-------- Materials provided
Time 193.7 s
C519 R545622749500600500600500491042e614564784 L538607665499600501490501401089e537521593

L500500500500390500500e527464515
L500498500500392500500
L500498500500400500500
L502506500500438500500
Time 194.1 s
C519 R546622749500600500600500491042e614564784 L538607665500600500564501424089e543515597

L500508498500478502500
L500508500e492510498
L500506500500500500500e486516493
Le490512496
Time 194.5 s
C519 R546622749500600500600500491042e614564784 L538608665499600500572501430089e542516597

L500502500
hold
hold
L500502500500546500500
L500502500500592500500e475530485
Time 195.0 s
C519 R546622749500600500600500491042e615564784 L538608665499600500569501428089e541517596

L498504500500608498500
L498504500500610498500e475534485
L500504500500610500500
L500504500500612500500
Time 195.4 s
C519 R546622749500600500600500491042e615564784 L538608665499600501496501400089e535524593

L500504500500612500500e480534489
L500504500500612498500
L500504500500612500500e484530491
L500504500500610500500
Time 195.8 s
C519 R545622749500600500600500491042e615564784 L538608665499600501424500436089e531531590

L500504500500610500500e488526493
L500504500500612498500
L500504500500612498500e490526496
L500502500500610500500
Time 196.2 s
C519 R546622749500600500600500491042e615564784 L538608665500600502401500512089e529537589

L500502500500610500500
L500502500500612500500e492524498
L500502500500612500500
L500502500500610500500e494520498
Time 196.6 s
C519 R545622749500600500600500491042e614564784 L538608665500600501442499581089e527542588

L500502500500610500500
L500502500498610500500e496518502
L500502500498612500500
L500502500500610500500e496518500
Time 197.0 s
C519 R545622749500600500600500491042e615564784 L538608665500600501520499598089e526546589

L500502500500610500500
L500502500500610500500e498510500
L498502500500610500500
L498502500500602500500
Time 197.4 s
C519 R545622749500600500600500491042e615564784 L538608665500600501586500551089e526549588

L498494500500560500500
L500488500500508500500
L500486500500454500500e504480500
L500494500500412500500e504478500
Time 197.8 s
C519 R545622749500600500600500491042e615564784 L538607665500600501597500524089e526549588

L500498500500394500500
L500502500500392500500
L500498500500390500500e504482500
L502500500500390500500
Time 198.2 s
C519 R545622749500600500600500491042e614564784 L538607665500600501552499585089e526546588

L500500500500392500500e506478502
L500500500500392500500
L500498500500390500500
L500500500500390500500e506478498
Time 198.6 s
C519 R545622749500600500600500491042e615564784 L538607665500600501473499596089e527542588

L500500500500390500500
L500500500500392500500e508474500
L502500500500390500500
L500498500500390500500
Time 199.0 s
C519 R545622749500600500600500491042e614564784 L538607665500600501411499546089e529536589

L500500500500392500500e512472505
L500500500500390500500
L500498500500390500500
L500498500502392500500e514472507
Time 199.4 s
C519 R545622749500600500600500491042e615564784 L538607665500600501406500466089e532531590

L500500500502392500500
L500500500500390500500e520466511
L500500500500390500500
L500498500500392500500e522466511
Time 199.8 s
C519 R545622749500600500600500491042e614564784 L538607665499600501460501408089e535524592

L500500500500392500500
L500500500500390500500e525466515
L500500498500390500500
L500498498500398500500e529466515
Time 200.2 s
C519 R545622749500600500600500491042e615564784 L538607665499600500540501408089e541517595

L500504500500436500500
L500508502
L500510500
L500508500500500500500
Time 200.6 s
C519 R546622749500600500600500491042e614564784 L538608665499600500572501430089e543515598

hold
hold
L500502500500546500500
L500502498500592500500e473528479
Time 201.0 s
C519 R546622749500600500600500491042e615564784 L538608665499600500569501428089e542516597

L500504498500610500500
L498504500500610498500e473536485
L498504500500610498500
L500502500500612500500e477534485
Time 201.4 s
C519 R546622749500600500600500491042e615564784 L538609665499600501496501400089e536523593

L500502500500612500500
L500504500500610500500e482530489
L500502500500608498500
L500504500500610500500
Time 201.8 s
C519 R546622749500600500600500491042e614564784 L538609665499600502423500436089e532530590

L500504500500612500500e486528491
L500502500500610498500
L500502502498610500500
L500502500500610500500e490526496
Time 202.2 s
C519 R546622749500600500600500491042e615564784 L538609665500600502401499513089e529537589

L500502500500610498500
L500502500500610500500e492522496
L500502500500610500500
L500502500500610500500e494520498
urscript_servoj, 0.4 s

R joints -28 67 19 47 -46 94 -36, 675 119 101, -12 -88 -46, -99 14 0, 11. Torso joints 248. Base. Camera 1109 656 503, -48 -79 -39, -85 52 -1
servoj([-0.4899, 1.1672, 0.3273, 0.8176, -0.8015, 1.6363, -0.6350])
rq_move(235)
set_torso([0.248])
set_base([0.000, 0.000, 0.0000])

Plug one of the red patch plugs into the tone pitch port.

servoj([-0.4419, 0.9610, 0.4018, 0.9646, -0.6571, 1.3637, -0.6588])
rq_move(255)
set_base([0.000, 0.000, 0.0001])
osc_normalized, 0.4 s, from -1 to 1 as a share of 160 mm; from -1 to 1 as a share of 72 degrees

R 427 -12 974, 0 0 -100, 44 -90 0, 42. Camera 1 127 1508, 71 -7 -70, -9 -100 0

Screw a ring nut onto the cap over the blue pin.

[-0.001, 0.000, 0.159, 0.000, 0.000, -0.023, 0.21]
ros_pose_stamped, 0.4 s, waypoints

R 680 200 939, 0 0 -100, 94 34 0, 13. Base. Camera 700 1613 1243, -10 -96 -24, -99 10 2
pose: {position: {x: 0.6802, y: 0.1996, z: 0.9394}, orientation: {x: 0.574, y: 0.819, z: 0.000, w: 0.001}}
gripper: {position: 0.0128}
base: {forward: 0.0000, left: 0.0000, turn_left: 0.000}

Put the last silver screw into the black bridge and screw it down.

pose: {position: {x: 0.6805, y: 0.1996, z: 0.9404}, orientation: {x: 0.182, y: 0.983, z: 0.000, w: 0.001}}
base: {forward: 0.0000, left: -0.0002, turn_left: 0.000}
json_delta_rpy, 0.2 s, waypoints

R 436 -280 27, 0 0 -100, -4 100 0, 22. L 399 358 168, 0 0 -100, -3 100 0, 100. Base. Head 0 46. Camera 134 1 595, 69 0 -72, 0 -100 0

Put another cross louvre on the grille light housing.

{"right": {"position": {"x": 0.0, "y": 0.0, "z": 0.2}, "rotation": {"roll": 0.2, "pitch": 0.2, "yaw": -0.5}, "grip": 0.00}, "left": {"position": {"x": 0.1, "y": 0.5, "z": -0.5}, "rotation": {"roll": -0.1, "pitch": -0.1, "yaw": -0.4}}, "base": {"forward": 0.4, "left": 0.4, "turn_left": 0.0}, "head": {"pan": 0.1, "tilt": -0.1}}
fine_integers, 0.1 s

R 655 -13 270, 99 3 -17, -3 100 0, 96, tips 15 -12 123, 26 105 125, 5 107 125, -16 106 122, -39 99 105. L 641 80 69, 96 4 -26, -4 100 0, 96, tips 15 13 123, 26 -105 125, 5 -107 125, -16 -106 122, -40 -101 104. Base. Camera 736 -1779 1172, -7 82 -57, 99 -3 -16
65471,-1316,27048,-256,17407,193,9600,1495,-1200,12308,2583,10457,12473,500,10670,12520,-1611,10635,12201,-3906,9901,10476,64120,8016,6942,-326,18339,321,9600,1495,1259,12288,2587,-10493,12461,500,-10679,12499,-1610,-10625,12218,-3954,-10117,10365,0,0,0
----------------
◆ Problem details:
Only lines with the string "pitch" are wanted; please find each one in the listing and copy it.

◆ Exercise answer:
Plug one of the red patch plugs into the tone pitch port.
{"right": {"position": {"x": 0.0, "y": 0.0, "z": 0.2}, "rotation": {"roll": 0.2, "pitch": 0.2, "yaw": -0.5}, "grip": 0.00}, "left": {"position": {"x": 0.1, "y": 0.5, "z": -0.5}, "rotation": {"roll": -0.1, "pitch": -0.1, "yaw": -0.4}}, "base": {"forward": 0.4, "left": 0.4, "turn_left": 0.0}, "head": {"pan": 0.1, "tilt": -0.1}}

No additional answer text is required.